Когда я увидел Корабельникова у крыльца конторы, я не испугался, что он меня узнает, – это было невозможно. Корабельников был одет в новую лагерную униформу. О том, что он уже в немалых лагерных чинах, можно было догадаться по тому, что его телогрейка была дополнительно и тщательно простегана, в ней были сделаны два боковых кармана, в которые Корабельников засунул свои большие бледные руки.
– Кто это? – спросил я у одного всезнающего одноэтапника.
– Начальник новой подкомандировки. Прибыл к нам по спецнаряду.
Подкомандировка, которую приехал создавать на наш лагпункт Корабельников, оказалась штрафной. В лагере всегда есть специальный штрафной лагпункт. В нашем Устьвымлаге штрафной лагпункт был – Девятый. Но кроме этого общелагерного лагпункта, куда посылали заключенных по указанию Управления, большим лагпунктам разрешалось создавать собственные штрафные командировки, так сказать, местного значения.
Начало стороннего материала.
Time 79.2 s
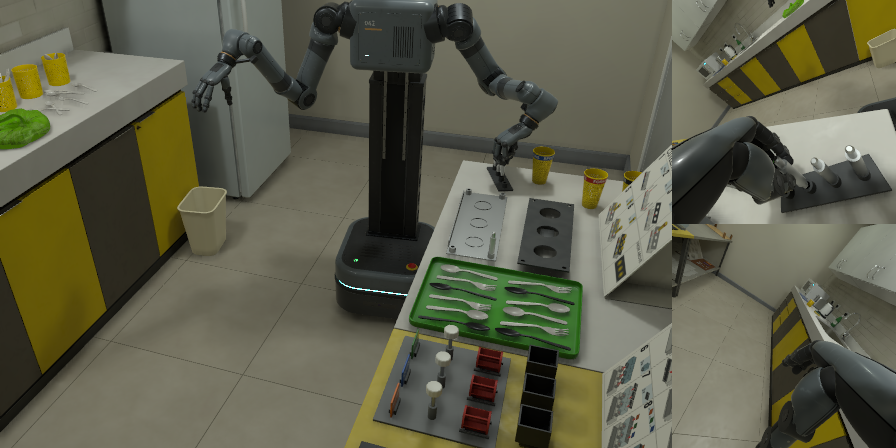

Залива добился того, чтобы ему разрешили такую командировку сделать – он тогда был у начальства в фаворе. Корабельников был прислан как специалист. Он оказался прав, верная его служба не пропала даром.
Штрафная командировка была построена в десяти километрах от лагпункта. Бесконвойные, а затем и конвойные, которые её строили, шепотом рассказывали про нее страсти. В зоне два построенных из мелкотоварника низких барака. Стены не законопачены, нары общие, на окнах решетки, двери всегда на запоре, в бараках параши. Кормят тут же в бараке – как в тюремной камере. Кормежка штрафная: четыреста хлеба, две миски баланды в день. Но больше всего поразил строителей командировки карцер. Он был совсем другим, нежели наши обычные карцеры. Это был сруб, сделанный как колодец. Человека туда укладывали связанным, прижав голову к коленям. Двери в карцере не было, просто приподнималась круглая крышка, чтобы уложить человека, а затем его накрывали крышкой, запиравшейся деревянными клиньями. Помещался в этом карцере лишь один человек. Но так как в этом страшном сооружении не было никакого отопления, то зимой карцер освобождался очень быстро: через час-другой наказанный превращался в заледенелый, неразгибаемый труп. Его и хоронили так – согнутым. И могилы для них рыли особые – круглые. И в первую зиму – нашу лагерную – самой большой угрозой у начальников было: «Ты у меня ляжешь в круглую яму!..»
Второй, маленький барак на штрафняке был для женщин. Только от них в лагере стали потом известны все подробности деятельности Корабельникова. Только от женщин. Только они (не все, конечно) возвращались со штрафной. Мужчины погибали все. Почти без исключения. Отправление на командировку к Корабельникову означало верную смерть. Каждая отправка на штрафняк превращалось в дикое, немыслимое зрелище. Пытаясь хоть как-то отсрочить этап, некоторые блатные прибегали к старому приему: раздевались догола, думая, что в таком виде их зимой на этап не пошлют. Но на Корабельникова, который сам – как ангел смерти – приходил за сырьем для своего карцера, это не действовало. Голого человека связывали, несли из барака через всю зону, проносили через вахту и бросали на сани. Потом его неторопливо везли на штрафняк. Вой замерзающего человека стихал в отдалении. Залива, грустно и укоризненно качая головой, провожал ещё одного плохого и неразумного зека.